To the Editor of The Homoeopathic Recorder:.
Some very valuable papers are presented before the I.H.A. We have always preferred to listen to a paper, except perhaps those written under high pressure, or as a last moment expedient, rather than to an extemporaneous talk. The reason for this is that the conscientious writer of a paper puts in some time in real thought on his subject sees how it looks in print, corrects his mistakes, and sees where he can improve his expression, or convey a better idea. All this is denied the extemporaneous speaker and his hearers, as witness the following as they appear in the extemporaneous discussions.
One discussant arises to discuss a statement and acknowledges that he “did not remember the exact statement” of the subject he attempted to discuss. Another discussant enlarges on the above in attempting to discuss a point that he too evidently did not exactly remember the statement. Here is what the essayist wrote: “The real time of proper indication of the remedy is before these external manifestations and products appear, not after; before the fixed pathology, not after.
This is why pathology and morphology have so little bearing on the selection of the remedy.” Here is what the discussant said the essayist said” “The time for giving the homoeopathic remedy was before the pathological changes had occurred, and by analogy or inference, he led us to believe that after pathological changes had occurred, some of these things were inapplicable.” (The italics ours). Just how the two statements can possibly mean the same thing we are unable to sense.
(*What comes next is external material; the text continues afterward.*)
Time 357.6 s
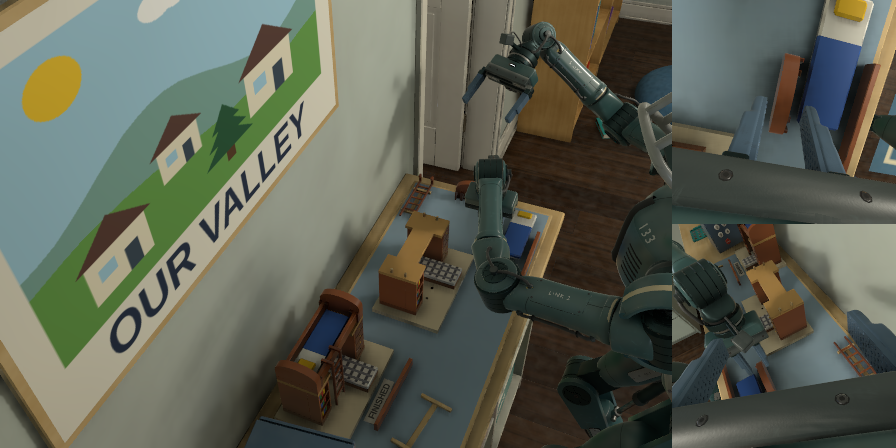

Thus we see the value of seeing our statements in print. Those two statements bear no relation to each other, as you will note by comparison. The essayists statement was made to show, merely, that gross pathology and morphology bore no real part in the selection of the remedy; that they were incidental rather than mandatory.
The primary onset of the disease produces symptoms corresponding to the symptoms, solely, constitute the symptom totality. In other words, the resultant symptoms of the primary onset of the disease constitute its symptom totality, and must, in all cases, if the drug is to be positively indicated, correspond to the direct primary symptoms produced by the proving drug alone, and not by any varying symptoms following that storm, or arising from the drug later arousing latent predispositions.
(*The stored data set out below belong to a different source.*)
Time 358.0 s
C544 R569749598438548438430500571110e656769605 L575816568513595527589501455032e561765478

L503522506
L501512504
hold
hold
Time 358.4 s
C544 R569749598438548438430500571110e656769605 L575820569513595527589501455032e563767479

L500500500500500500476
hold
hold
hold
This symptom totality must be constant or homoeopathy would be false, as no drug is capable of removing a pathogenesis it is incapable of artificially reproducing on the healthy human organism. The direct primary symptoms, of either the drug or the onset of the disease are the only ones that are constant and unchangeable and that comply with the natural law that governs them. It matters little what follows in the line of symptoms as the disease progresses, or what symptoms follow in the wake of the primary storm of the proving drug, whether they result in gross pathology, or morphology, or not.
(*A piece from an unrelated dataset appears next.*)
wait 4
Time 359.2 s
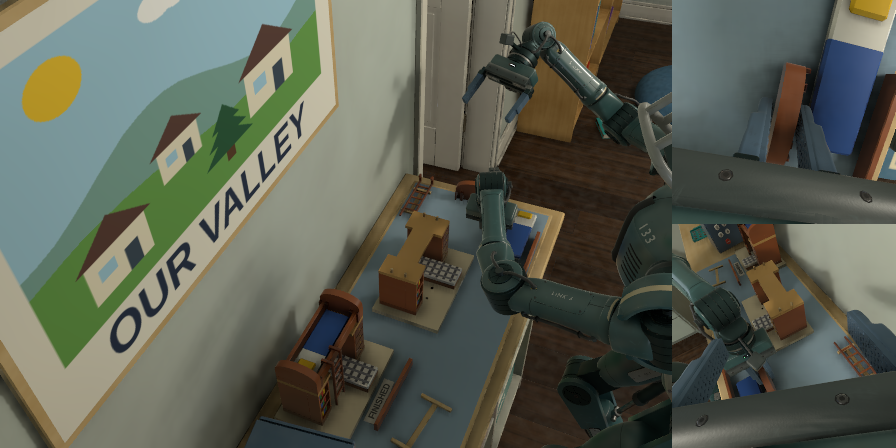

The primary symptoms of both drug and disease form the base or root that must be removed before further action and consequent destruction can be stopped. Neither the remedy itself nor the indications for that remedy bear any relation to either the fixed pathology, or the morphology that may follow. It is the beginning and not the end that concerns both drug and physician. The pathology and morphology depend on the disease, not the reverse. The time of indication of the remedy is strictly one thing, its time f application quite another. It is NEVER too late to give the truly indicated remedy, even in the face of the most profound fixed pathology. If nature is still at work she can just as readily undo as do.
Medically, homoeopathy, when completed, will be found to be everything in medicine, as no cure, nor benign relief, can either be made, or given, that is not based on natural law. And as homoeopathy alone acknowledges and operates under natural law, there is no other method eligible to be considered. No one will ever be able to define its limits, or when it is too late to apply it, or when it cease to act. A PULFORD.